Halo🙋
Makasih buat yang sudah memberi dukungan dan semangat.
Makasih, makasih...😸
____________________________________________
BAB 30. Cemburu Pada Diri Sendiri?
______________________________________________
Di kediaman Zhu, tepatnya di meja makan. Suasana di sekitar membuat Resa menegang kaku tanpa bisa berkata-kata, yang bisa dia lakukan hanyalah tersenyum kaku dan itu benar-benar terlihat jelek dan di paksakan.
Resa berpikir jika acara makan malam ini hanya di hadiri keluarga Zhu dan keluarga Anita, namun ternyata tidak, kedua orangtua RanRan dan Lili pun turut di hadiri di acara makan malam ini.

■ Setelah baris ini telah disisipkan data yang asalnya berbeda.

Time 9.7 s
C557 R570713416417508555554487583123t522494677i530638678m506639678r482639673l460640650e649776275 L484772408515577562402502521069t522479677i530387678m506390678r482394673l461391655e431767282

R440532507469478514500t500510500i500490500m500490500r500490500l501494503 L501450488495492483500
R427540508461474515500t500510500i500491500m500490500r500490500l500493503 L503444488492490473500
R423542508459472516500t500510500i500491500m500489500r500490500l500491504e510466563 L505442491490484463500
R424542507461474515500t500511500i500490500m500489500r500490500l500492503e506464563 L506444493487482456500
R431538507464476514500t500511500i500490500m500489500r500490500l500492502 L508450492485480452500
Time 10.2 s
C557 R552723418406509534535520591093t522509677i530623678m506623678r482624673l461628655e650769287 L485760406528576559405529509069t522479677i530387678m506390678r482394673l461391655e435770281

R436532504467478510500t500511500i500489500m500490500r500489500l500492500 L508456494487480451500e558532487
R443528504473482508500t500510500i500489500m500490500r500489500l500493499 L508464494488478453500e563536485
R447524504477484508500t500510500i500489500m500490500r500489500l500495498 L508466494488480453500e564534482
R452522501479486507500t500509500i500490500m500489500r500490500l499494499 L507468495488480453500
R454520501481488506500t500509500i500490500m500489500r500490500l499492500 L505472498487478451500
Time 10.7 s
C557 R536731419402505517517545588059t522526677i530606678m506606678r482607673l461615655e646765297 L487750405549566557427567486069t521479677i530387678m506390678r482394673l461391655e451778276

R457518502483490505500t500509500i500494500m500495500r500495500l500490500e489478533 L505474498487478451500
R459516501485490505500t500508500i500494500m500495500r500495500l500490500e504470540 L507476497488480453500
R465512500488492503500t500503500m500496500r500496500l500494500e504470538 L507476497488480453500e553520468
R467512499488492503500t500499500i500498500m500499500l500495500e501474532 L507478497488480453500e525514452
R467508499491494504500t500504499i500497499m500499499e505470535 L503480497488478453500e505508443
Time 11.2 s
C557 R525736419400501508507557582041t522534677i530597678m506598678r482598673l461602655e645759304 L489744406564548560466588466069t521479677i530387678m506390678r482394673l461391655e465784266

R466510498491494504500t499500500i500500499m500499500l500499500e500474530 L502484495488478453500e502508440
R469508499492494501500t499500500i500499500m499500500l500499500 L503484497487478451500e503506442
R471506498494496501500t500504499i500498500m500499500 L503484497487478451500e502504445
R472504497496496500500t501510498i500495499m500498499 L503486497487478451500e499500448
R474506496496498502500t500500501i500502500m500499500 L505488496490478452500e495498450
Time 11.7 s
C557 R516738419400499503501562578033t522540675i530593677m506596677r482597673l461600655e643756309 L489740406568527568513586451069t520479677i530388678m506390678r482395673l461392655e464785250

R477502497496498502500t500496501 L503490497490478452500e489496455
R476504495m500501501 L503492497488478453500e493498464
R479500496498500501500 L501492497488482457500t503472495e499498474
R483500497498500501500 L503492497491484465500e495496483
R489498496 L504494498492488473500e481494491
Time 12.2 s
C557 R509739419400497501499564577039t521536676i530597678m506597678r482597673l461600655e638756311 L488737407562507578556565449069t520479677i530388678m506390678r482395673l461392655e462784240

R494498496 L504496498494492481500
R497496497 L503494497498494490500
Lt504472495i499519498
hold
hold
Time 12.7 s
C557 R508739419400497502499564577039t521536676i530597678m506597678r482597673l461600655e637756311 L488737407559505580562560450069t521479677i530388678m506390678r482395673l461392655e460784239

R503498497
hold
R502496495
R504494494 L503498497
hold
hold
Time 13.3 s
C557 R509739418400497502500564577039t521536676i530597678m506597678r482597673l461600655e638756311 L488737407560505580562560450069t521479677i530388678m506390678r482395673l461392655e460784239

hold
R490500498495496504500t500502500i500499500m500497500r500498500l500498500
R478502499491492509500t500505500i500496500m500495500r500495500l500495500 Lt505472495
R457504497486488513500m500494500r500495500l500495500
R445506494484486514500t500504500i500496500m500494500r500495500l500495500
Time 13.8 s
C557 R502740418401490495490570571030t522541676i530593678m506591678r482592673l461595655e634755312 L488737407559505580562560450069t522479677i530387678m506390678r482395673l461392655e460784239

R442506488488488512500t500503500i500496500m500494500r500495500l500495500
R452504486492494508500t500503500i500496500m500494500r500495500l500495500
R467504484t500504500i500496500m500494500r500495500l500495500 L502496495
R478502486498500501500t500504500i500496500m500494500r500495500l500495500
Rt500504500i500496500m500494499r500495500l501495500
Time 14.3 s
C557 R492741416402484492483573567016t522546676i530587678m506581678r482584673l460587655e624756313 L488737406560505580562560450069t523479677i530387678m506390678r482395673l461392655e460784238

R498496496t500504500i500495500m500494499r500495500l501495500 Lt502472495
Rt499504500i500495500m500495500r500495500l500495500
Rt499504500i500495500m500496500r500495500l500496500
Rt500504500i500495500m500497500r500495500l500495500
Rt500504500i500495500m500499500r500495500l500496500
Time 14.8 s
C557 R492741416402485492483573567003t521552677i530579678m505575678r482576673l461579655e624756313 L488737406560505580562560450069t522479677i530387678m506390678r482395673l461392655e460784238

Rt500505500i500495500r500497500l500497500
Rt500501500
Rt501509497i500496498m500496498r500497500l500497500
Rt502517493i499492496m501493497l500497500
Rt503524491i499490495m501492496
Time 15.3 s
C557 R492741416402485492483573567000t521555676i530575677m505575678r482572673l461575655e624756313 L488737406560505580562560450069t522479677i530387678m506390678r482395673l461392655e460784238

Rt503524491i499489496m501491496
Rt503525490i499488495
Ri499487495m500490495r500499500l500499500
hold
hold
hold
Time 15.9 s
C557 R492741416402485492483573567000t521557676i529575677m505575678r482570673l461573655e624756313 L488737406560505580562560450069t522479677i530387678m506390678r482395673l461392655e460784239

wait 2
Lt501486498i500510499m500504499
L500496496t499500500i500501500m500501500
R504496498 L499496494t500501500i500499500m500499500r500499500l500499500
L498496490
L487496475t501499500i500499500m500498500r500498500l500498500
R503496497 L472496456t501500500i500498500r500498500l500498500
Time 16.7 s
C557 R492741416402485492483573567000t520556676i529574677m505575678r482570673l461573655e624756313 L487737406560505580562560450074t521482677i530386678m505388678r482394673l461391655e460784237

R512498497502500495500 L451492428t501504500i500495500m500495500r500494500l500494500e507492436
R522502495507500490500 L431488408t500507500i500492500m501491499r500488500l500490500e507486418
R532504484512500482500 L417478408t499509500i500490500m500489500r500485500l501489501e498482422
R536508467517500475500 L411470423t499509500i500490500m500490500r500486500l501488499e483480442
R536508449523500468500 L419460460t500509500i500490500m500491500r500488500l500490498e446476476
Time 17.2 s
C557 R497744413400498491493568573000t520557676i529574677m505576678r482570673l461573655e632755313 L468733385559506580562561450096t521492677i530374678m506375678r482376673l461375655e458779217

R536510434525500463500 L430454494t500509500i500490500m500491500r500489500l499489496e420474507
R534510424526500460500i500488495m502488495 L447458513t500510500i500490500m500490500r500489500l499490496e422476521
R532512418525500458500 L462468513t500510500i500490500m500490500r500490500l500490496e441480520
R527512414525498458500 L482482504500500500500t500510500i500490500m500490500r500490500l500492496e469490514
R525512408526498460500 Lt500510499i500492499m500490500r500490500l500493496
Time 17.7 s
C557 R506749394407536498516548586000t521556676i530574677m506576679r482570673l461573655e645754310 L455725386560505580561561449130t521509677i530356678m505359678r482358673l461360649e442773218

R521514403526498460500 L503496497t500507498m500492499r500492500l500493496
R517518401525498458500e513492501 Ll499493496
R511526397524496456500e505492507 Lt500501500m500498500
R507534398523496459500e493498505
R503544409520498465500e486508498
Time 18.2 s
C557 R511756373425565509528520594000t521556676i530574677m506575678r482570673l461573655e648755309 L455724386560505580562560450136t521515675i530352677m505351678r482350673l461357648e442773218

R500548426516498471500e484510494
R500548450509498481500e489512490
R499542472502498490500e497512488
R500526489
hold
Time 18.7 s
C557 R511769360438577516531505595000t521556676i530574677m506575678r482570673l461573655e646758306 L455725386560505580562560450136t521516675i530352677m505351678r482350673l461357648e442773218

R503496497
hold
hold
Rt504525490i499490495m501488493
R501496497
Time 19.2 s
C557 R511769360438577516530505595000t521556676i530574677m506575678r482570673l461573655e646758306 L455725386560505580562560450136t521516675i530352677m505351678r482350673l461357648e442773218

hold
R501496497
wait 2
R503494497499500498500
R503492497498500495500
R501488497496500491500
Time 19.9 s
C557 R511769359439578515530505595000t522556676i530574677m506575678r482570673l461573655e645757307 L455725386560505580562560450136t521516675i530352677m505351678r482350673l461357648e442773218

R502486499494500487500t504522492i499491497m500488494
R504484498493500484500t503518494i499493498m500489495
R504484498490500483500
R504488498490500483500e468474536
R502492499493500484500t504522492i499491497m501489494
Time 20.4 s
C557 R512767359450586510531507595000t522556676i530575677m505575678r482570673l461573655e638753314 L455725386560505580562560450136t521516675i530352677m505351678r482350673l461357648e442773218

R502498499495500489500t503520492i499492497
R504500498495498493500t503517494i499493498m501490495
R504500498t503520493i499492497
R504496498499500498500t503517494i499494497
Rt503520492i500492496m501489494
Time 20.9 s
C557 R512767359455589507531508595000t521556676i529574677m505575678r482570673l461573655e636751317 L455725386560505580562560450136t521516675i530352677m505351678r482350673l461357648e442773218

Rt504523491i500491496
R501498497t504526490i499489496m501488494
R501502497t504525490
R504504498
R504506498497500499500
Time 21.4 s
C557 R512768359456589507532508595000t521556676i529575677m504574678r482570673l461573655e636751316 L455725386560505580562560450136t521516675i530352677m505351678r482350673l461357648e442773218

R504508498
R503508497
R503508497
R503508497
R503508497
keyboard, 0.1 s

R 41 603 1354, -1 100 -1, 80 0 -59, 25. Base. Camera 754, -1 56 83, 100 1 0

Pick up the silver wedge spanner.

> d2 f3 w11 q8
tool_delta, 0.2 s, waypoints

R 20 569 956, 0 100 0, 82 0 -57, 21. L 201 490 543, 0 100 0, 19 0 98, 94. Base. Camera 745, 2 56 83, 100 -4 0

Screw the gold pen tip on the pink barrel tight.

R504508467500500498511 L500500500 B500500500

Resa menyiku pelan Zhu Zheng dan menatap Zhu Zheng dengan wajah menyedihkan. Namun sang seme hanya tersenyum lembut dan kembali fokus pada makanannya.
Resa, "..." Apa sebenarnya yang dia rencanakan?
Ayah Zhu Zheng berdehem pelan untuk memecahkan kesunyian di meja makan.
"Apa dia antara kalian semua tidak ada yang ingin mengatakan sesuatu?"
"Dan juga... Zhu Zheng, kenapa kamu mengundang tante juga kemari?" Ucap tante Mirna dengan mata selediki.
Zhu Zheng menatap tante Mirna dan suaminya.
"Aku ingin menikahi RanRan."
Sendok yang berada di tangan Resa terlepas begitu saja di tangannya dan jatuh menimpa piring makannya. Resa menatap Zhu Zheng dengan wajah bodoh ketika mendengar ungkapan Zhu Zheng barusan.
Bukan saja Resa, semua yang ada di ruang makanpun ikut terkejut.
Zhu Yiran, "Nak apa kamu tidak sedang membual?"
"Tentu saja tidak ibu." Zhu Zheng menatap ibunya, "Aku serius."
Anita, "Zheng! Apa kamu sudah tidak waras? Kamu ingin menikahi pria banci ini! Dia sama sekali tidak pantas untukmu."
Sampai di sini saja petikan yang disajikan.